I have been determined ELIGIBLE!!!!!!

This could potentially lead to a less grueling attempt to participate in vocation rehab - which I so desperately need to begin working again.


Not all state rehab services have a specific head injury program to apply to - but it's worth looking into. I'm also not sure about other countries (such as Canada or New Zealand). This is the link for info on applying for Massachusetts' SHIP.

Even if you aren't found eligible for services, it's important to apply anyway to help create awareness of how, when, etc you were affected by a head injury or concussion. A lot of funding governed towards these programs are allocated based on numbers - and those numbers are probably largely inaccurate for mild brain injuries. It could be your little impact towards better recognition and awareness for this frustrating invisible disability.


Update on My Life

I've been a mess the last few months. Uncharacteristically, last week I had a really great week. However, I am back to experiencing different levels of anxiety, neck/back pain, some depression, and a lot of unknown and uncertainty.

Thank you for checking in on me - for those who have - I'm still alive, just crawling along. I really do appreciate your thoughts and/or your prayers.


Low Energy Neurofeedback System

I know I am still yet to talk about the LENS treatment I've been getting - but I had gotten "too much" neurofeedback about a month ago and it resulted in the most unstable emotional state I've ever been in. Its important that someone who treats you with LENS knows how to go slowly, or to slow it down if you experience a week of instability.

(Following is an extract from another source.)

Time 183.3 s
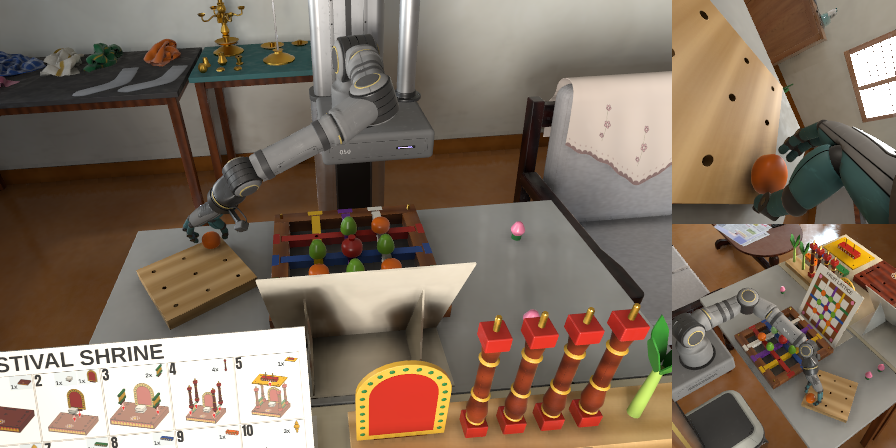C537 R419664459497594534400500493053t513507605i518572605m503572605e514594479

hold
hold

To just touch a little on how bad it was: I cried... no, I weeped and ruminated in a persistent panic attack from the Thursday morning to the following Tuesday afternoon.

I knew it wasn't normal, I knew it wasn't how I think, and I'm fortunate to have been aware enough to know the difference. Needless to say, in that time, I really felt if those feelings would continue until my next weekly appointment, I needed 24 hour observation and a team of qualified mental health professionals to stabilize me. I had called my insurance about inpatient coverage, I had found McClean Psychiatric Hospital and found someone to take me there if I needed, I discussed admission procedures and even discussed with my lawyer, if I were to go what my options would be to cover the expenses. I was completely ready for a two week intensive psychiatric intervention as an inpatient.

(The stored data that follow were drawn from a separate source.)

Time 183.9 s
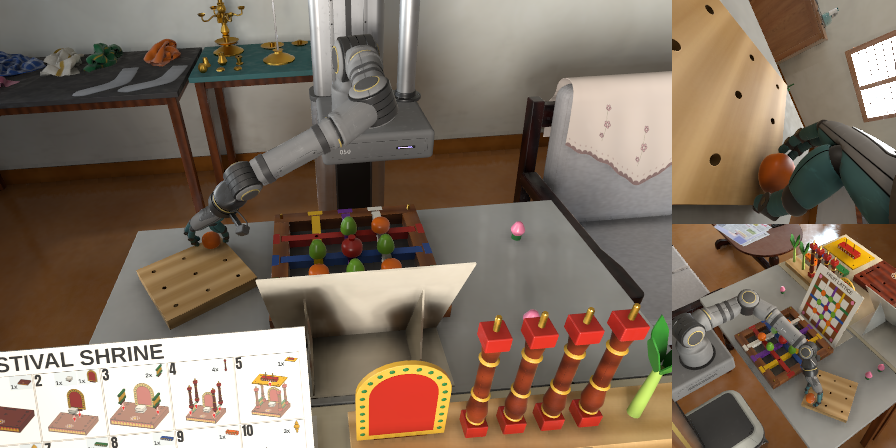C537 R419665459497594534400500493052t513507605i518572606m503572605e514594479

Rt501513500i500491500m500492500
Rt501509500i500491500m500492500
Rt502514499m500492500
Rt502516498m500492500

There Just HAS to be Something Bigger than Little Me


That Thursday, I went to the book store and bought a book found in the 'Christian' area. For the entire weekend I was finally willing to really devote myself to reading about why 'God' makes people suffer and how 'He' plans to redeem you.

I found a book written by a psychologist that works with adults who were sexually abused as children, Dan B. Allender, PhD. His book, "The Healing Path," was not very preachy - which is exactly what I needed to begin to think about and maybe begin to accept something bigger than me, possibly called "God."

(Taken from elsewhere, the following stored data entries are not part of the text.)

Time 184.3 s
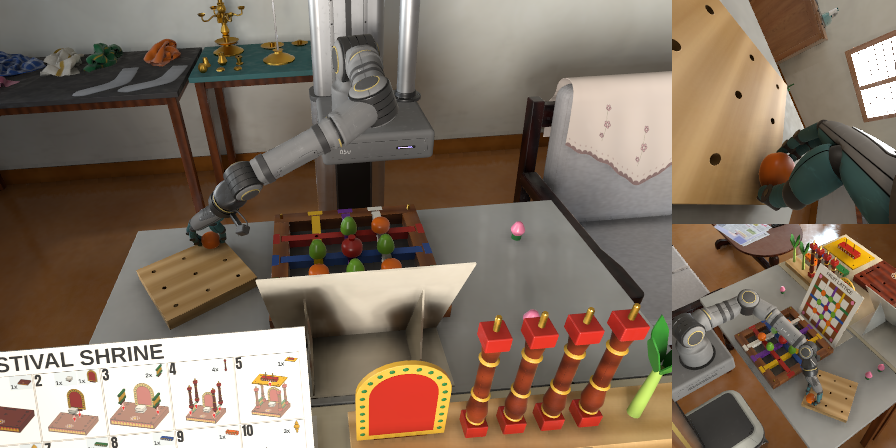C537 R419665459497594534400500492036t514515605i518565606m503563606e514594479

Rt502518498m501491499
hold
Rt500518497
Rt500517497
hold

I was baptised both Roman Catholic and also Protestant. I attended a protestant church when I was very young, but my upbringing really didn't stress religion at all. By the time I was attending college, I gave up the fact that the bible would ever influence me. Three or four years ago, I actually flat out denied any faith - if I felt the need to pray, I would deliberately stop myself and say out loud "No, God doesn't exist. Anything I say will be wasted breath."

I can't sit and read the bible. I don't have the patience. I don't understand the language. I need someone to tell me in layman terms. I don't want a ton of (possibly fictional) bible stories as examples; I want real people who believe to tell me why I should believe, how they pray and what he's done for them. I'm a tough critic. But part of it is a readiness to accept a faith and put everything driving me to stress out, hopefully, into someone else's hands. I was so very much at the bottom of the world and ready.

This book was really good for what I personally needed. I am still not religious, or pushing it on anyone, but I am making a conscious effort to believe God has a plan. I am making a conscious effort to pray for Him to love me - for everything I am right now, as I am, despite everything I am incapable of doing right now. This book got me through the week until my next appointment.


Stressed and Overwhelmed

So between getting denied social security, missing the 60 day deadline to appeal the denial, not hearing from SHIP, not getting on a list for vocational rehab services until at least April, not having a dime for April 1st rent and beyond, having to RELEARN six years of pharmacy lingo and thousands of drugs to take my boards March 12 and 19th, and having absolutely NO energy to pull myself together - I'm trying not to freak out. I'm still alive.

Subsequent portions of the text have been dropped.